The term ‘new Cold War’ is firmly established as a journalistic shorthand for the increased military tensions between the major world powers, but Achcar’s intention here is to propose it as an analytic framework for understanding the dynamics of the process. Here I think he’s less successful.

This is primarily because his definition focuses on military confrontation, and the return of what he calls the ‘permanent war economy’. But the world today has changed out of all recognition since the classic John le Carré-era Cold War, where the world was essentially divided into two opposing blocs whose competition was primarily expressed in military terms. The rise of China, and of other major economies in the global South (Brazil, India, South Korea, etc) means that both the USA and Russia are weaker than they were at the height of their powers, but also that economic, political and military competition between great powers are once again entwined. And as he rightly notes ‘…collaboration between China and Russia is based on convenience, not love’. (p176) There is no ‘eastern bloc’ – and China is clearly the more economically powerful of the two.

Achcar does briefly discuss imperialism in the section on China, but it’s not at the heart of his analysis, which in centring on military competition between the three big powers at times misses out the importance of other actors in the world system – and omits almost entirely resistance from below to the big powers. The lack of a substantial economic dimension means that what drives military competition is never really explained – at best, it’s simply what big states do; at worst, it’s ‘largely through the bad decisions of a particularly incompetent man [Clinton]’. (p120)

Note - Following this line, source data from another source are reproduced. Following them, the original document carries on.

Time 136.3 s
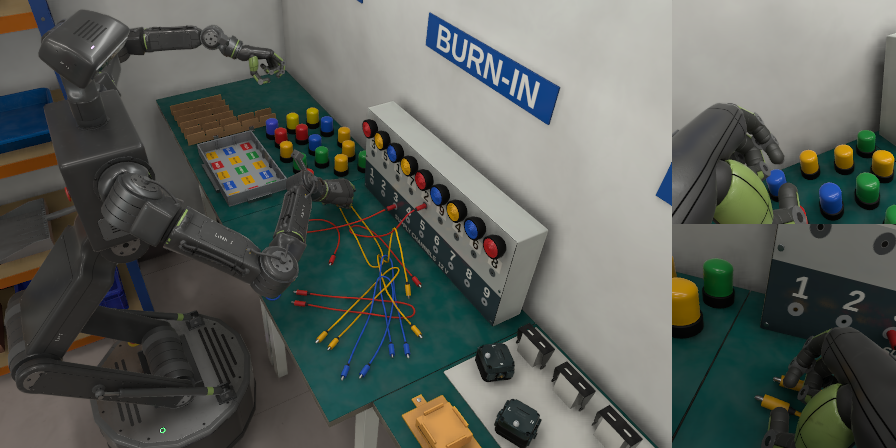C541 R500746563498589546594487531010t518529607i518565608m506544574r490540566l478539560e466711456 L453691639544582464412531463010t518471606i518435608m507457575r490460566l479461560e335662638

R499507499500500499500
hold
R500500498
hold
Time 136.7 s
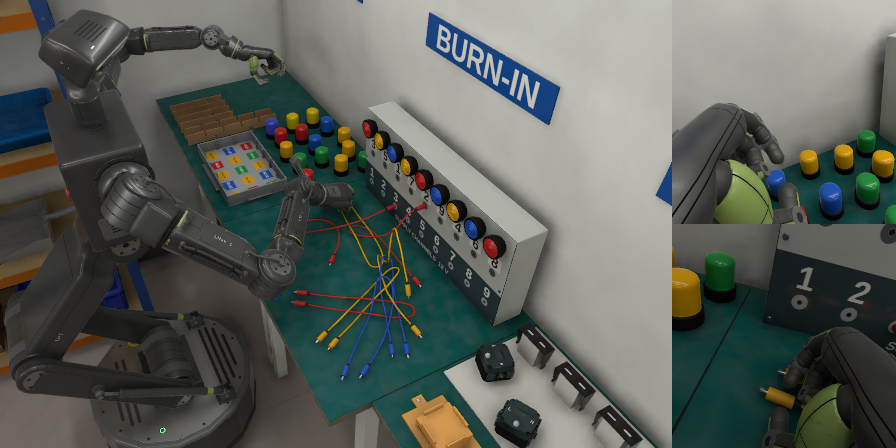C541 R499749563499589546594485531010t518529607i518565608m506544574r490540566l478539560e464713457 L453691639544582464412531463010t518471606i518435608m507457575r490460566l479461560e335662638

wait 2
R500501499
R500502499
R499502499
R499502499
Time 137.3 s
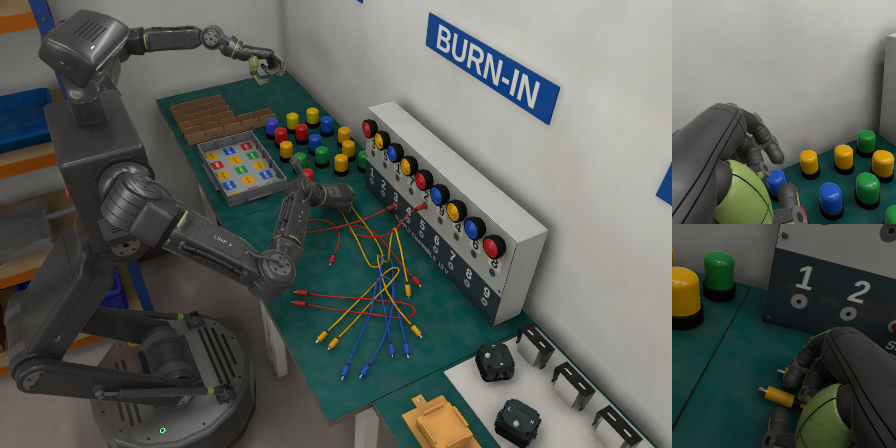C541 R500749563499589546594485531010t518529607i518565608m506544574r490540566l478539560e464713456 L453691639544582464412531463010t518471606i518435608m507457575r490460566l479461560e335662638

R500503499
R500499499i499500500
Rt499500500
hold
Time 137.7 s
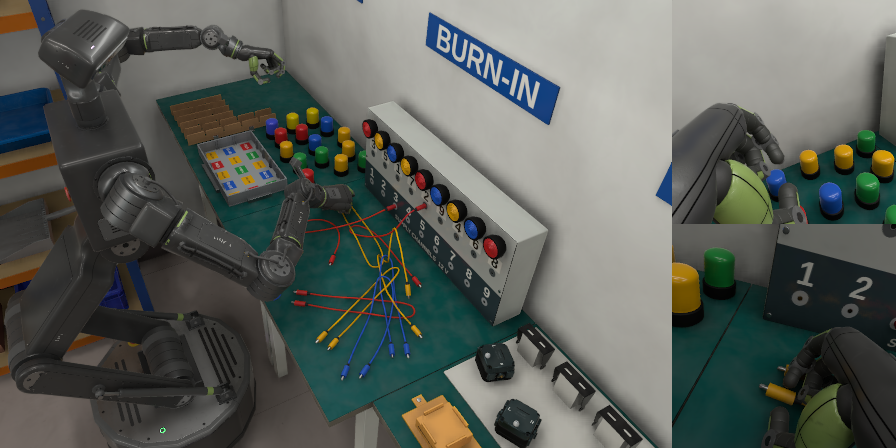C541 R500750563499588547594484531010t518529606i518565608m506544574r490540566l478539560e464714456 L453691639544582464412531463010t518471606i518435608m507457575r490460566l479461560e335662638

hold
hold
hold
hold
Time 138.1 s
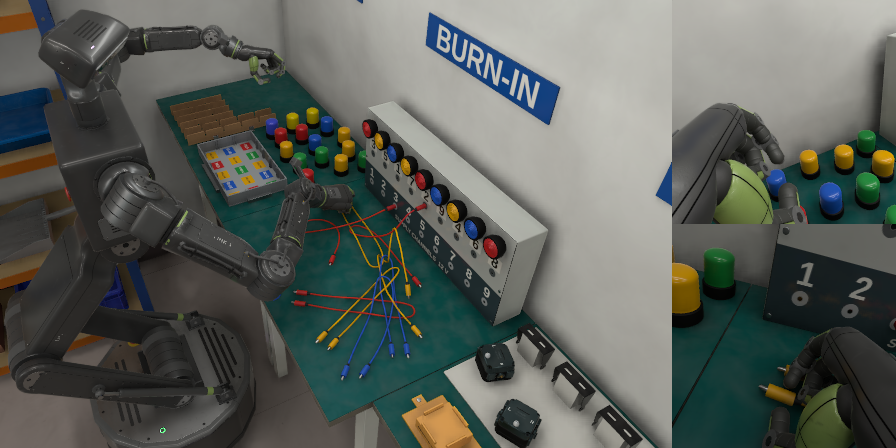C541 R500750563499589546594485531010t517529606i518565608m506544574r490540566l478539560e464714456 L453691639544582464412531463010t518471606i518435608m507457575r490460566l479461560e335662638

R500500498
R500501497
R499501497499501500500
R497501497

To put it at its simplest, where great power rivalry in the Cold War was primarily driven by military and political competition, the new tensions are driven both by economic and political competition for influence over a transformed Global South – the discontinuities are more significant than the continuities. It seems to me more useful to see the present as a new phase of imperialism, in which the pre-1914 world is as useful a reference point as the Cold War, an argument made in different ways by authors such as Ho-fung Hung, Au Loong Yu and Pierre Rousset.

This is not to suggest that we are back in the world of 1914, when most of the world was directly or indirectly colonised by the major powers. The new imperialist world order is characterised both by increasing military tensions between the world’s major powers, but also by economic competition as well as multiple inter-connections between those powers and new economic powerhouses in the Global South. The New Cold War provides a detailed account of the military side of these developments, at least between the USA and Russia, but its relative neglect of the economic dimension means that it falls short of providing the rounded analysis that we need to oppose imperialism today.